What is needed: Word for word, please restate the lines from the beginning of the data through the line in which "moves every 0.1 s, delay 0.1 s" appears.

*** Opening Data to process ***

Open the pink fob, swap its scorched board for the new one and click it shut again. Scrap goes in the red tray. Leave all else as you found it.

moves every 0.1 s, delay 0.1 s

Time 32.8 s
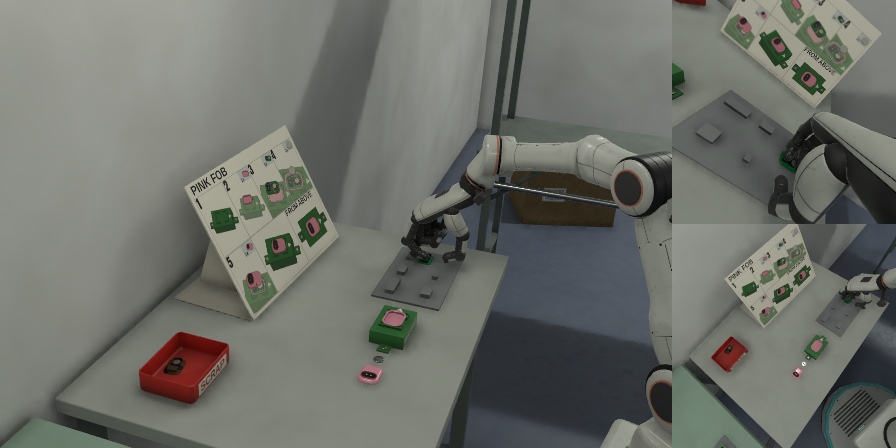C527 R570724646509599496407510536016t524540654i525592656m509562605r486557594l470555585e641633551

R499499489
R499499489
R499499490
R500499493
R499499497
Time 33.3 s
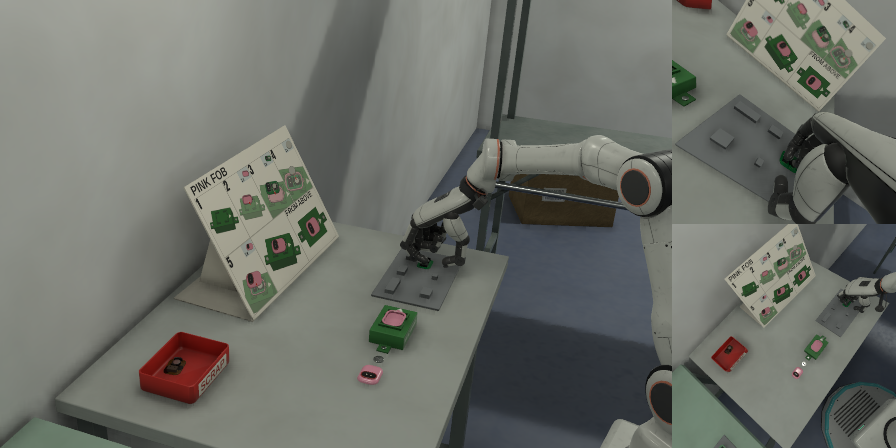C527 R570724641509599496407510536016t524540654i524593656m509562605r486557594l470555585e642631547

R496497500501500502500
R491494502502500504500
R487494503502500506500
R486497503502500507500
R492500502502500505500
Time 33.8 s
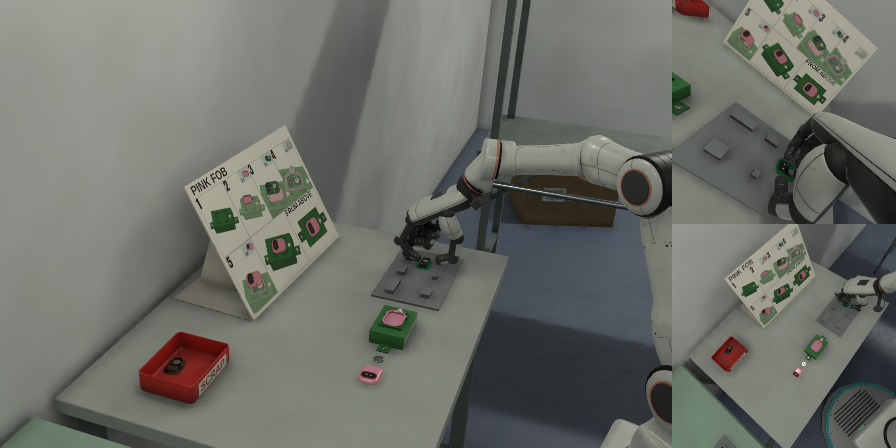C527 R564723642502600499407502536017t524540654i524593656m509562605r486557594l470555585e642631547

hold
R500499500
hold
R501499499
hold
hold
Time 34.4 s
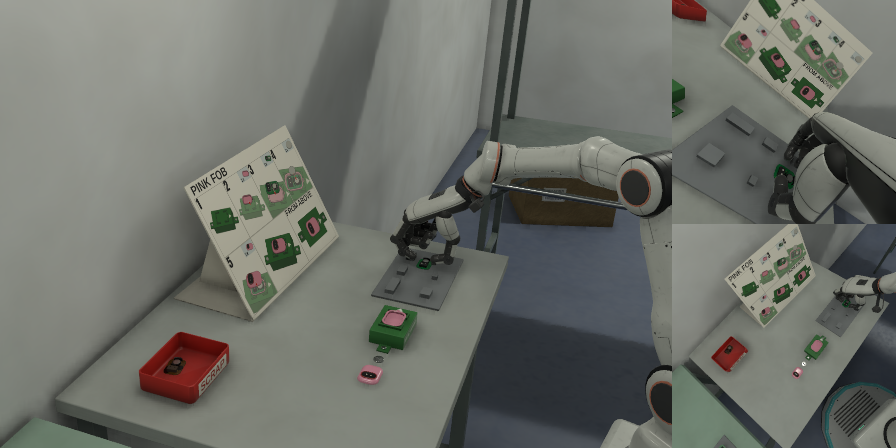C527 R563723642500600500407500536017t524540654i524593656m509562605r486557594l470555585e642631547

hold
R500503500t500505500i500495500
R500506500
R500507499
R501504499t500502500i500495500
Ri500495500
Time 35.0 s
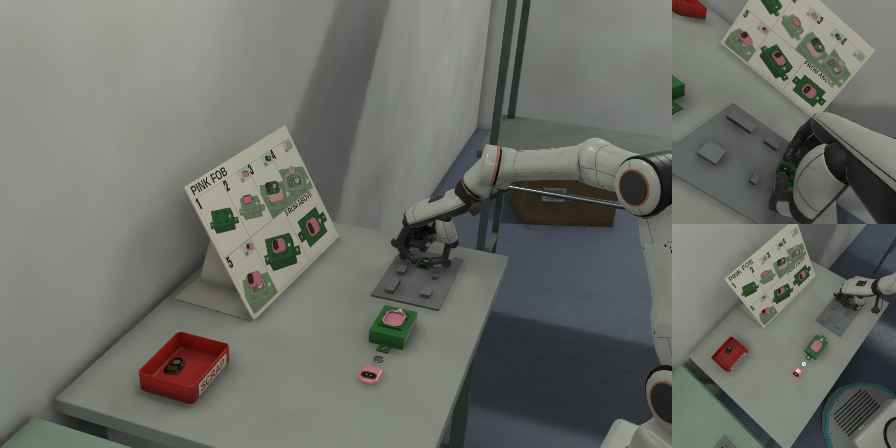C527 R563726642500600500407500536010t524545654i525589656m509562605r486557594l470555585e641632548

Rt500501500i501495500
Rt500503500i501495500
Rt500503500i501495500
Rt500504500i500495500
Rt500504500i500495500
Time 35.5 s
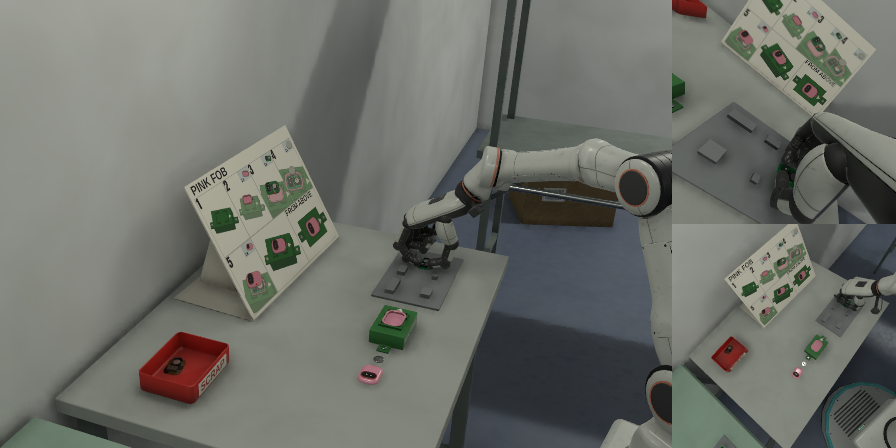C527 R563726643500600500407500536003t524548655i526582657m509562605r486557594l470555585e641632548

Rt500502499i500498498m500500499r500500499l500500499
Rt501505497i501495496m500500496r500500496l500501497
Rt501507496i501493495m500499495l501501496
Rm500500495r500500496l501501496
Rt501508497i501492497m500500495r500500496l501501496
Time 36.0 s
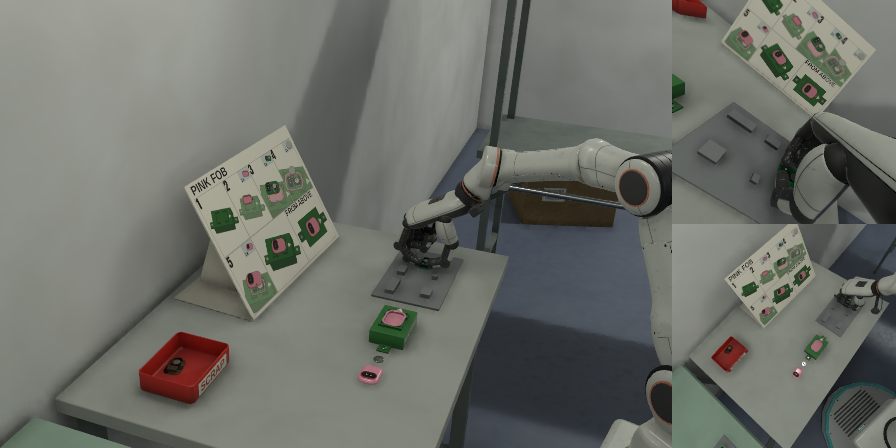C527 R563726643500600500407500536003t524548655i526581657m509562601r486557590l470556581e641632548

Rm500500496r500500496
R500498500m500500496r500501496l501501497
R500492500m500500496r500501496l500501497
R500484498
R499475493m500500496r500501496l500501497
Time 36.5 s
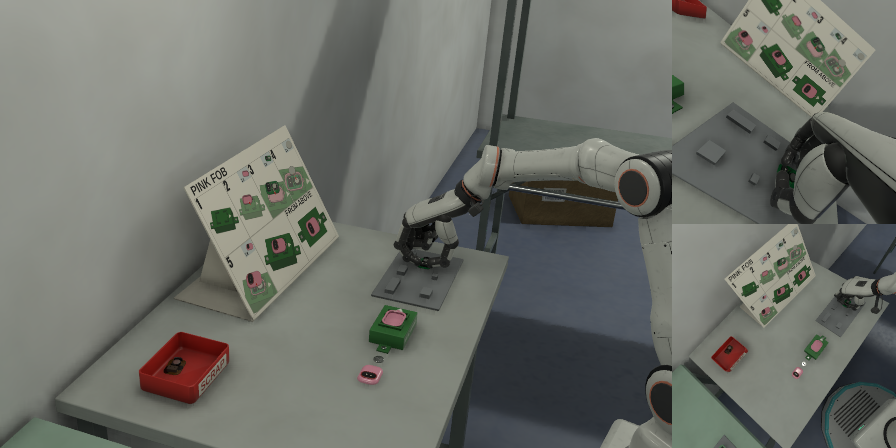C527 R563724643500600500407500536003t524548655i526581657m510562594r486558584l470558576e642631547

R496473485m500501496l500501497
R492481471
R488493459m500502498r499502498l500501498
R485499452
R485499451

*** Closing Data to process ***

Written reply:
Open the pink fob, swap its scorched board for the new one and click it shut again. Scrap goes in the red tray. Leave all else as you found it.

moves every 0.1 s, delay 0.1 s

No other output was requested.